In this study, we investigated whether dorsal column stimulation was of therapeutic benefit in 2 patients with PD.
Level of evidence.
This study provides Class II evidence that for patients with moderate to severe motor impairment from PD, high-frequency epidural cervical spinal cord stimulation does not significantly improve motor function as measured by the motor subsection of the Unified Parkinson's Disease Rating Scale (UPDRS).
Methods.
Two patients with PD had spinal stimulators (Medtronic models 3487a or 3898) implanted surgically into the high cervical epidural space without complication, as described previously.2 Patient 1, 75 years old, had moderate motor impairment (off/on medication motor UPDRS = 30/18). Patient 2, 77 years old, had more severe motor impairment (off/on medication UPDRS = 51/38) and was unable to walk without dopaminergic medication. Both patients met UK Brain Bank criteria for PD.3
Ten days postoperatively, both patients participated in a double-blind crossover study of the motor effects of spinal stimulation. In an initial exploratory phase, an antiparkinsonian effect of spinal stimulation was sought over a range of frequencies (30–300 Hz) and intensities (up to 4.0 V and 240 μs). Having failed to establish a clear benefit for any particular set of parameters, for the purposes of the study, patient 1 was assigned to receive 130 Hz stimulation (a common frequency employed for deep brain stimulation and beneficial in the rodent study) and patient 2 300 Hz (the most effective frequency in the rodent study). At those frequencies, stimulation intensity thresholds for the production of paresthesiae were established. Patients were then assessed in the off medication state (after overnight withdrawal of dopaminergic medication) during 3 conditions: off stimulation, subthreshold stimulation (without paresthesiae), and suprathreshold stimulation (with paresthesiae). Subthreshold and suprathreshold stimulation parameters were as follows: patient 1 130 Hz/2 V/240 μs and 130 Hz/3 V/240 μs; patient 2 300 Hz/3 V/200 μs and 300 Hz/4 V/200 μs. The ordering of conditions was counterbalanced so that each patient had 9 assessments. Outcomes were assessed ≥20 minutes after switching stimulation conditions (a period sufficient for most parkinsonian signs to return following subthalamic stimulation).4 The primary outcome measure was the motor subsection of the UPDRS (motor UPDRS, mean score of 2 blinded neurologists rating from videotape).5 Secondary outcomes included the timed Hand-Arm Movement test (number of alternating movements between 2 fixed points 30 cm apart in 30 s, mean of both sides), timed foot tapping score (number of foot taps in 30 s, mean of both sides), and time to walk 10 m test.6 Paresthesiae were rated by the subjects with a Visual Analogue Scale (10 cm VAS).7
Standard protocol approvals, registrations, and patient consents.

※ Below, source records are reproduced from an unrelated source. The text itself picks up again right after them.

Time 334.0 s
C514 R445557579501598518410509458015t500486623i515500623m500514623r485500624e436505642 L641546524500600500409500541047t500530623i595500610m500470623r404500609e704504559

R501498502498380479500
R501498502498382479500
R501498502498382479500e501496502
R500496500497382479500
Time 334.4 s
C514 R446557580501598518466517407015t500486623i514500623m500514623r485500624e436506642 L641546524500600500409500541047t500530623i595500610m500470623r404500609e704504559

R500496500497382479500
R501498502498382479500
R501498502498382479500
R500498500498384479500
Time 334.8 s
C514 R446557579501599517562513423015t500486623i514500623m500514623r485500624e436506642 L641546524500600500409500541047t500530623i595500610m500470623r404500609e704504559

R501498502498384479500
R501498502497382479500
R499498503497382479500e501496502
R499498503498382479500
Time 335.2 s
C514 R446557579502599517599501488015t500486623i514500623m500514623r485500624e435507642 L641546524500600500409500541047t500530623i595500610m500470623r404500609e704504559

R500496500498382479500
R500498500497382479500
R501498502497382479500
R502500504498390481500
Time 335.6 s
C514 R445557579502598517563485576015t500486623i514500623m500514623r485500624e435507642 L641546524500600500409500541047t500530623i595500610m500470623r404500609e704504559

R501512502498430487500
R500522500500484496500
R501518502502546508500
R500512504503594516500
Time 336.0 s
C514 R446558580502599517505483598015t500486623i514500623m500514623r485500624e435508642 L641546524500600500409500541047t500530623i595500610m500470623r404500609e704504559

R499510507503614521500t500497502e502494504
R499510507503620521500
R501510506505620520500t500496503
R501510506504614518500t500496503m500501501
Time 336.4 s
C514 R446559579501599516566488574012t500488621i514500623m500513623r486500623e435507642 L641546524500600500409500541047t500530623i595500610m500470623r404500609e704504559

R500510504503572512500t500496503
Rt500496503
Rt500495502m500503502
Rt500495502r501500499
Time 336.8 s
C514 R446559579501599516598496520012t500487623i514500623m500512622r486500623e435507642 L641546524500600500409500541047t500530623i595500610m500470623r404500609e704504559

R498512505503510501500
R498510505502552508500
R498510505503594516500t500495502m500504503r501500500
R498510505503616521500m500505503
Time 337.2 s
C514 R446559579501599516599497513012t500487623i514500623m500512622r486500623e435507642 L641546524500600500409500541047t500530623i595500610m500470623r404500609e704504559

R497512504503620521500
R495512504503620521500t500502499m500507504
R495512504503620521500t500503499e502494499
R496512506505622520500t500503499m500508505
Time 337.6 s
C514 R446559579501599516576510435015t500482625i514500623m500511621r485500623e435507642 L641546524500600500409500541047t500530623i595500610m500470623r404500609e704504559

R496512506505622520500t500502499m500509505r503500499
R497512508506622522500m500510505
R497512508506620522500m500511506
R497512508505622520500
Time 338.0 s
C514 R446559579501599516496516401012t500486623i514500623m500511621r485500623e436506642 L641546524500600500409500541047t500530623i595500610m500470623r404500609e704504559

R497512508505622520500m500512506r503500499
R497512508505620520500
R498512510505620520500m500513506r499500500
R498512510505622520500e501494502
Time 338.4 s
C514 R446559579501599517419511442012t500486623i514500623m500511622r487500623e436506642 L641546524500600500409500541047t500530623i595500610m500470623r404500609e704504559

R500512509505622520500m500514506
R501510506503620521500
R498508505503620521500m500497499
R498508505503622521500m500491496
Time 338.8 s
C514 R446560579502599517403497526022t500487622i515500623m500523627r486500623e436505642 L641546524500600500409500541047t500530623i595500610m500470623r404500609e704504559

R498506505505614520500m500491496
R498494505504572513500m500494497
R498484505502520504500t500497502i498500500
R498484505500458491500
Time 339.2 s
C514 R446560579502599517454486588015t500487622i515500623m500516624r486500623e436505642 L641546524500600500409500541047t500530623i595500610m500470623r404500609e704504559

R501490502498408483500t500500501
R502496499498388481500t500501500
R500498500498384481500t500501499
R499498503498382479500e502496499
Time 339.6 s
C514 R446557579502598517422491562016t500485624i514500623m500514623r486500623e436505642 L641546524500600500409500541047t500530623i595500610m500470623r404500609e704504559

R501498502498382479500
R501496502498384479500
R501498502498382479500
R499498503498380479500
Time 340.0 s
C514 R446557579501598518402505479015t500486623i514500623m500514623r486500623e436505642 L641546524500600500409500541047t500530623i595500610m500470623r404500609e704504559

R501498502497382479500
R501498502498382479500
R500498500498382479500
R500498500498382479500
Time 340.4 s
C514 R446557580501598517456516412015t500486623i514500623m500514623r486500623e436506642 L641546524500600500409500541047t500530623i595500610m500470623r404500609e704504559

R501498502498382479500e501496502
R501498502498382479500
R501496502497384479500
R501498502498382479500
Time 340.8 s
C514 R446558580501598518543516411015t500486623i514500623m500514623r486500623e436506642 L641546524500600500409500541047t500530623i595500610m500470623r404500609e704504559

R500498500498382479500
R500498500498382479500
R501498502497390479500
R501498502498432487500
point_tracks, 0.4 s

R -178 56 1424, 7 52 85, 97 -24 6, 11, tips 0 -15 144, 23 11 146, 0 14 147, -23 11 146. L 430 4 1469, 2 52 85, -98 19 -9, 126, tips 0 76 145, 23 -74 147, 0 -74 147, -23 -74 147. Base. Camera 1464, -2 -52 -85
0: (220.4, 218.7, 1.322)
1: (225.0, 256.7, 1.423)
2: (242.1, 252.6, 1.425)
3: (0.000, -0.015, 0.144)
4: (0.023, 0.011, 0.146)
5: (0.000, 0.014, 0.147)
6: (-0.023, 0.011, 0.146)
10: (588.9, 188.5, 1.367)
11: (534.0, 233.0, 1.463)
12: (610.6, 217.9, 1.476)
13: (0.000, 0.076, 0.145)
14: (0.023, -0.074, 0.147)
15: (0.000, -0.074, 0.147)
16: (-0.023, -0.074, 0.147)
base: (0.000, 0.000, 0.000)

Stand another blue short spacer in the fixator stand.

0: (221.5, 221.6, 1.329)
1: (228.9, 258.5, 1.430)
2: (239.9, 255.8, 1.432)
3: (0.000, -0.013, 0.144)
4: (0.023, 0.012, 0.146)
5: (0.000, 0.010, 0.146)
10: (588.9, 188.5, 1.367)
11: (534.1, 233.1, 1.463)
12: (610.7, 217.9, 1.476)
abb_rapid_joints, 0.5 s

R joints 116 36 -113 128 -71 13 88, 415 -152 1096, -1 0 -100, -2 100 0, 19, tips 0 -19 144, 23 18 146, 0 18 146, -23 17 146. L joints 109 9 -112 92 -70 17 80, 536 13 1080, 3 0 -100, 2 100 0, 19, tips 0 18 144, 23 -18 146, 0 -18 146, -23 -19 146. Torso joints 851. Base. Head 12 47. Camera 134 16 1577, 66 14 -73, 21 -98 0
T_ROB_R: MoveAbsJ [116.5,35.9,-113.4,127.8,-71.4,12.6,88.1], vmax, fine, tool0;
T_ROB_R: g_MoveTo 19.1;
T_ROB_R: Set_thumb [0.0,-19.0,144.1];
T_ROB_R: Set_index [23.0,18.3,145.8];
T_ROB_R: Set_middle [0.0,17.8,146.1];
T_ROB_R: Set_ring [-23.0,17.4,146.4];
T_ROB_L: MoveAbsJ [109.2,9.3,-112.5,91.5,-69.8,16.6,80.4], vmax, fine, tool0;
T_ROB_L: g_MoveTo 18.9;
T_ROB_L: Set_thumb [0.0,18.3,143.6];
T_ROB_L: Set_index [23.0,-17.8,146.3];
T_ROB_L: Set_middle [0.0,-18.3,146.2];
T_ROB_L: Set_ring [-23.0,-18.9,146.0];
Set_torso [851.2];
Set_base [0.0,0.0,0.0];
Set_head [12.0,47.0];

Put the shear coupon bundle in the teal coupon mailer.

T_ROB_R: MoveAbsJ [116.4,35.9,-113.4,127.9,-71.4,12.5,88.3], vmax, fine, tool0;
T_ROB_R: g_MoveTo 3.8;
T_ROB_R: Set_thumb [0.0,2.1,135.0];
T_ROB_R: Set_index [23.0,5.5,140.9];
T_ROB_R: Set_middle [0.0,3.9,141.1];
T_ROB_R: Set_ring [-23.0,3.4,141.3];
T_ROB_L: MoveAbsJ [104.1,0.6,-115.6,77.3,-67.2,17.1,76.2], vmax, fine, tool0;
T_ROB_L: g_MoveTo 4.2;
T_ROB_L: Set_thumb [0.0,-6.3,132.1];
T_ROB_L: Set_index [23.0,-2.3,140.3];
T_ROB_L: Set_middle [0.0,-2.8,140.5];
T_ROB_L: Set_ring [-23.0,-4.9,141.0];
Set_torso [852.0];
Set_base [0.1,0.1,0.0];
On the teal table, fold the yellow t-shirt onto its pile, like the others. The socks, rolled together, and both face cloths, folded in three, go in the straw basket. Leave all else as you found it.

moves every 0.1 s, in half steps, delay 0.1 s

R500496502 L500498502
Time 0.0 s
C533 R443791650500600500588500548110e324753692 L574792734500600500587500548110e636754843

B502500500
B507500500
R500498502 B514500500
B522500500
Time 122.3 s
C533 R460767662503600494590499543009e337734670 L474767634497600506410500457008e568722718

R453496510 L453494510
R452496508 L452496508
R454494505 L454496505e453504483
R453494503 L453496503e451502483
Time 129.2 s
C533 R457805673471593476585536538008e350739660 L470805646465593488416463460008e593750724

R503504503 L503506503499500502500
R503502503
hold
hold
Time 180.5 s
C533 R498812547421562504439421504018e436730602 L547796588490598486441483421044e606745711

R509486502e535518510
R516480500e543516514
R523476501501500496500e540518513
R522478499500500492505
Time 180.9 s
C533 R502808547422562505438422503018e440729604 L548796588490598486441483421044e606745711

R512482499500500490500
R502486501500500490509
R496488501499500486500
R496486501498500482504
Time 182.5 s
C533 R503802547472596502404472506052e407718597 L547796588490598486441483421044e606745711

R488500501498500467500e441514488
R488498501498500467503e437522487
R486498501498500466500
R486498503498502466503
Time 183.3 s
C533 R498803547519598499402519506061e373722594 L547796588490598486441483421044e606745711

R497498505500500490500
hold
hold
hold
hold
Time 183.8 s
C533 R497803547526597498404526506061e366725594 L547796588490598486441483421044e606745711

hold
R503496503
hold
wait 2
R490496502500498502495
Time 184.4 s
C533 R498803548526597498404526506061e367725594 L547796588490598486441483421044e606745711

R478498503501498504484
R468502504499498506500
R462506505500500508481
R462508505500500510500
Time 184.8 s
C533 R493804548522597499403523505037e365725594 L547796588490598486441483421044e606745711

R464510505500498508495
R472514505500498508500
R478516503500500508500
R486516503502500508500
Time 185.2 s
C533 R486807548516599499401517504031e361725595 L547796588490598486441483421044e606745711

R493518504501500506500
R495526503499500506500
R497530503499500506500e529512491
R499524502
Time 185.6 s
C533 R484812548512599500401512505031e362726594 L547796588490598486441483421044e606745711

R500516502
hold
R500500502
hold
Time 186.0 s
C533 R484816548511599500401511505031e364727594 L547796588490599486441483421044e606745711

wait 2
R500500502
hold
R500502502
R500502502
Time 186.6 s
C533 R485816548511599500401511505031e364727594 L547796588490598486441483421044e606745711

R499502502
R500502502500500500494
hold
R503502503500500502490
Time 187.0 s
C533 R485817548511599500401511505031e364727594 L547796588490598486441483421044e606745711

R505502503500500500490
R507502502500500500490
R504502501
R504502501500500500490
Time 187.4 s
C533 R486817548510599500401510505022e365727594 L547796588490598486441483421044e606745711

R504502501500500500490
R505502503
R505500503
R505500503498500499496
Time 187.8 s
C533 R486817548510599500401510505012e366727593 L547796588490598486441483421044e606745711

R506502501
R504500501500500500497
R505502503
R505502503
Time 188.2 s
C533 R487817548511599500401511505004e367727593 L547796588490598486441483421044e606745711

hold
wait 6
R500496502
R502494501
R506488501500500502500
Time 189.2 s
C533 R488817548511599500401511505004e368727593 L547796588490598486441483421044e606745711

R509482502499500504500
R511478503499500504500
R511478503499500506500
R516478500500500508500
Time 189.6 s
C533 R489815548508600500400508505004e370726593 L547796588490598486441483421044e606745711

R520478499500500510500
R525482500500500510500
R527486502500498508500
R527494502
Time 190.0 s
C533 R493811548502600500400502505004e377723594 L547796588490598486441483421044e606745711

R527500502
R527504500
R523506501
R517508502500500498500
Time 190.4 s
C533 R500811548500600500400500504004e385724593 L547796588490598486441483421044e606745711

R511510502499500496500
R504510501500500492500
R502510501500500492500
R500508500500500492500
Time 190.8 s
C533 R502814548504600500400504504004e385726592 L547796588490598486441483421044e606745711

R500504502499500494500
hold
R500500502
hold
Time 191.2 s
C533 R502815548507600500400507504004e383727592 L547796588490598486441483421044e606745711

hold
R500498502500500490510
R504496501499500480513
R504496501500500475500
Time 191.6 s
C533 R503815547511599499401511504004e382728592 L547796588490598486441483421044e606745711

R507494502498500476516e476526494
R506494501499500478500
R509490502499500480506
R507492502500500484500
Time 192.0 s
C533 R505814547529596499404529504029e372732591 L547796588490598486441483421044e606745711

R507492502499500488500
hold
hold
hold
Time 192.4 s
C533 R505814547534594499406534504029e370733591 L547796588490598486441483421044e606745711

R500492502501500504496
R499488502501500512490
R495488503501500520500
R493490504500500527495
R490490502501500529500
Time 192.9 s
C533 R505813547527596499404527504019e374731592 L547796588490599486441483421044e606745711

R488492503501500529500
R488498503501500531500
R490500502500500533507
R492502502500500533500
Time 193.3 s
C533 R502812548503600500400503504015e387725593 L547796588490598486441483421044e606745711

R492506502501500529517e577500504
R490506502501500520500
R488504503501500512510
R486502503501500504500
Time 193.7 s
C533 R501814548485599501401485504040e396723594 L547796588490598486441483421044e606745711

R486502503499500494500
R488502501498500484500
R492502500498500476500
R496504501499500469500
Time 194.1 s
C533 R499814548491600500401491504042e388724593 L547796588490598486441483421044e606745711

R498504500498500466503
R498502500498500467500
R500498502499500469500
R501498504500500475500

Ethical approval was granted by the local ethics committee and patients gave written informed consent.
Results.
Startle was not observed with changes to stimulation in either patient. VAS scores for the suprathreshold condition were greater than the off stimulation condition (mean 2.1 vs 0.68 cm, Z = −2.03, p = 0.04 Wilcoxon). VAS scores for the subthreshold and off stimulation conditions were not different (1.9 vs 0.68 cm, Z = −0.94, p = 0.35 Wilcoxon). There was strong interrater reliability between the motor UPDRS scoring of the 2 blinded neurologists (Spearman rho = 0.92).
There was no difference in the primary outcome measure of motor UPDRS between stimulation conditions (χ2 = 1.65, p = 0.44 Friedman). There were no differences in any other outcome measure with stimulation (table). Dorsal column stimulation did not restore the locomotion of patient 2, who remained unable to walk in the off medication state.
Discussion.
We assessed whether the benefits of spinal stimulation, recently reported in parkinsonian rodents, could be translated to patients with PD. While it is not possible to prove that spinal stimulation in some form will never be of therapeutic value, we found that in 2 subjects, dorsal column stimulation delivered continuously at clinically acceptable stimulation intensities was not clinically beneficial.
The difference in outcomes between the 2 studies may reflect differences between species, models, or, alternatively, the differing methods of stimulation. In the rodent study, suprathreshold stimulation at intensities sufficient to produce startle was applied intermittently in 30–60 s bursts.1 Only during and shortly after stimulation did beneficial effects occur, which included reduced beta oscillations, alleviation of akinesia, and increased locomotion. The authors postulated that dorsal column stimulation may directly desynchronize pathologic oscillations, thereby providing a state permissive for movement.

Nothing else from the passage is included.